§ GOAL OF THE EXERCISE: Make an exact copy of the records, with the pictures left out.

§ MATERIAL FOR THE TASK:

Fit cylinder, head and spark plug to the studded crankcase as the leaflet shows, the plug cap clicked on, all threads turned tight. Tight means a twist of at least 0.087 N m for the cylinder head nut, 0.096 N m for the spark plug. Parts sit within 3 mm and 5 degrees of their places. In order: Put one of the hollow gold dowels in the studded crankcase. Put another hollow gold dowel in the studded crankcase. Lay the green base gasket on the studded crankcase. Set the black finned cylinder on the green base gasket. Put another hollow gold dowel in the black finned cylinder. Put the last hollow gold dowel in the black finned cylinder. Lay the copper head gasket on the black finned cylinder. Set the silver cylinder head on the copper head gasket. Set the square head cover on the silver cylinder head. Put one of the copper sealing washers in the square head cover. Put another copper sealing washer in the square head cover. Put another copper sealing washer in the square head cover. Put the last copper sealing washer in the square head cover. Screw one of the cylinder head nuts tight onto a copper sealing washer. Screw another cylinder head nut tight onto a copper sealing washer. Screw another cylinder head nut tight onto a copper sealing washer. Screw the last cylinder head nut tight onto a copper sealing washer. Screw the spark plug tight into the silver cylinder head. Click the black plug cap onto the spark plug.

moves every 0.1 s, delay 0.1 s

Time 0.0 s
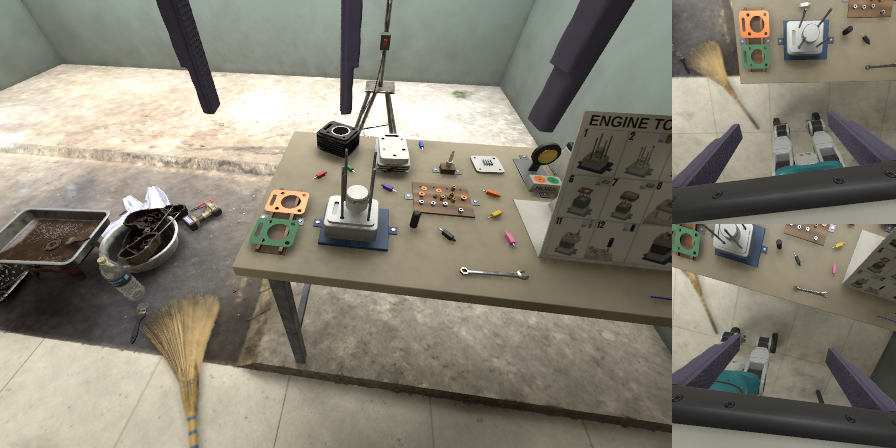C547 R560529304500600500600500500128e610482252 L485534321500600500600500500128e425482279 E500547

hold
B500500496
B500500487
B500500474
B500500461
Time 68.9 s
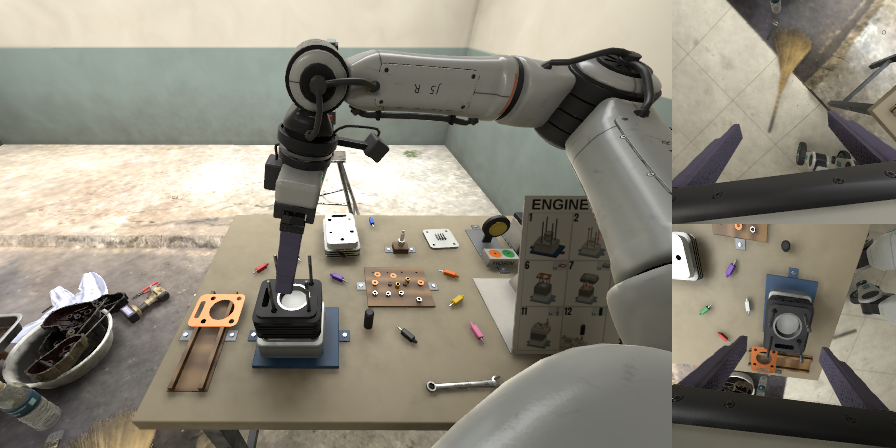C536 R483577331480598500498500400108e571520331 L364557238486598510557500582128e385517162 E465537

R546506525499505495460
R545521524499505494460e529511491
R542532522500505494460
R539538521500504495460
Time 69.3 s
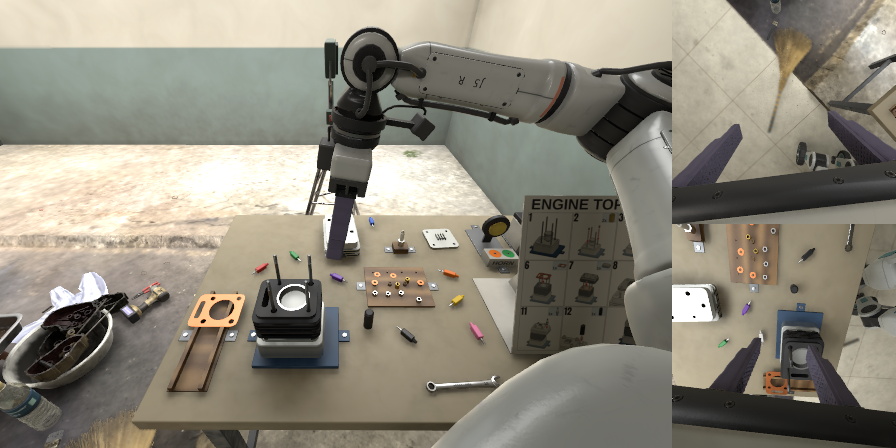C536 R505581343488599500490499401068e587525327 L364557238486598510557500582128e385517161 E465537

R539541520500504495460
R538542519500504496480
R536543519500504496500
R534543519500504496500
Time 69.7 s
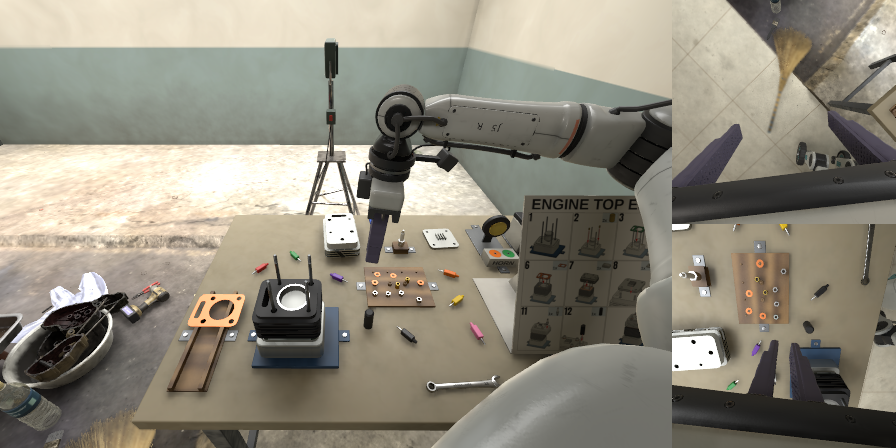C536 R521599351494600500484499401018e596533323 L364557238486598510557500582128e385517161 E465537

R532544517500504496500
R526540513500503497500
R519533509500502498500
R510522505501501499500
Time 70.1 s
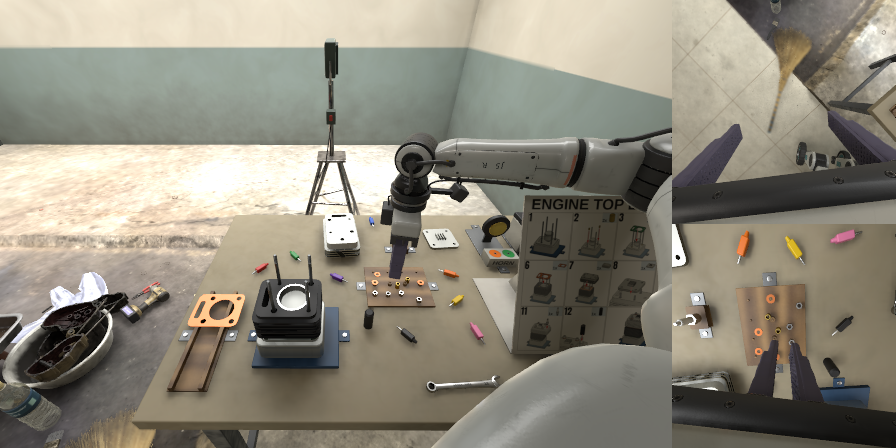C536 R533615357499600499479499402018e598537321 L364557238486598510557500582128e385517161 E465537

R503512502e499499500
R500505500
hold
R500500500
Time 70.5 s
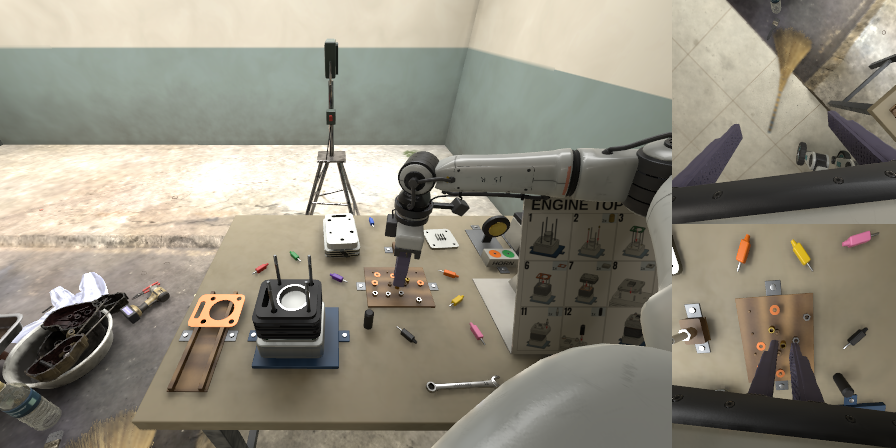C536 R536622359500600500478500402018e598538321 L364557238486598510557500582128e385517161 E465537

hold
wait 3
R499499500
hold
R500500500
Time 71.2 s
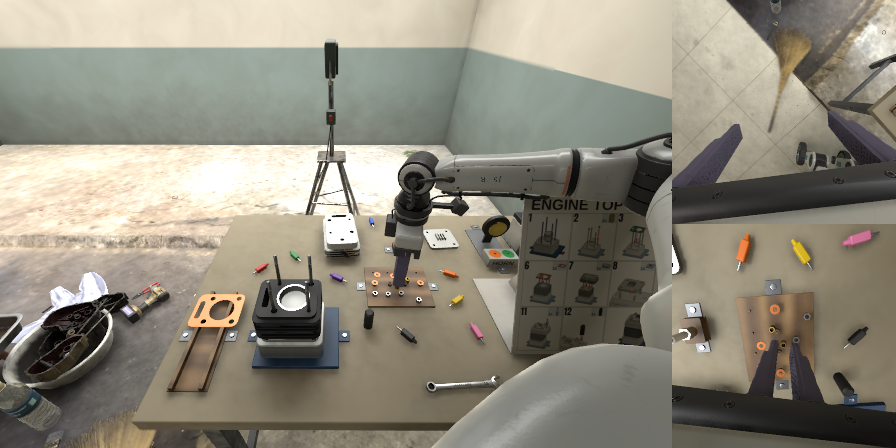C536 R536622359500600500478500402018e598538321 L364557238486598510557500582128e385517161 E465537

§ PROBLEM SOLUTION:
Fit cylinder, head and spark plug to the studded crankcase as the leaflet shows, the plug cap clicked on, all threads turned tight. Tight means a twist of at least 0.087 N m for the cylinder head nut, 0.096 N m for the spark plug. Parts sit within 3 mm and 5 degrees of their places. In order: Put one of the hollow gold dowels in the studded crankcase. Put another hollow gold dowel in the studded crankcase. Lay the green base gasket on the studded crankcase. Set the black finned cylinder on the green base gasket. Put another hollow gold dowel in the black finned cylinder. Put the last hollow gold dowel in the black finned cylinder. Lay the copper head gasket on the black finned cylinder. Set the silver cylinder head on the copper head gasket. Set the square head cover on the silver cylinder head. Put one of the copper sealing washers in the square head cover. Put another copper sealing washer in the square head cover. Put another copper sealing washer in the square head cover. Put the last copper sealing washer in the square head cover. Screw one of the cylinder head nuts tight onto a copper sealing washer. Screw another cylinder head nut tight onto a copper sealing washer. Screw another cylinder head nut tight onto a copper sealing washer. Screw the last cylinder head nut tight onto a copper sealing washer. Screw the spark plug tight into the silver cylinder head. Click the black plug cap onto the spark plug.

moves every 0.1 s, delay 0.1 s

Time 0.0 s
C547 R560529304500600500600500500128e610482252 L485534321500600500600500500128e425482279 E500547

hold
B500500496
B500500487
B500500474
B500500461
Time 68.9 s
C536 R483577331480598500498500400108e571520331 L364557238486598510557500582128e385517162 E465537

R546506525499505495460
R545521524499505494460e529511491
R542532522500505494460
R539538521500504495460
Time 69.3 s
C536 R505581343488599500490499401068e587525327 L364557238486598510557500582128e385517161 E465537

R539541520500504495460
R538542519500504496480
R536543519500504496500
R534543519500504496500
Time 69.7 s
C536 R521599351494600500484499401018e596533323 L364557238486598510557500582128e385517161 E465537

R532544517500504496500
R526540513500503497500
R519533509500502498500
R510522505501501499500
Time 70.1 s
C536 R533615357499600499479499402018e598537321 L364557238486598510557500582128e385517161 E465537

R503512502e499499500
R500505500
hold
R500500500
Time 70.5 s
C536 R536622359500600500478500402018e598538321 L364557238486598510557500582128e385517161 E465537

hold
wait 3
R499499500
hold
R500500500
Time 71.2 s
C536 R536622359500600500478500402018e598538321 L364557238486598510557500582128e385517161 E465537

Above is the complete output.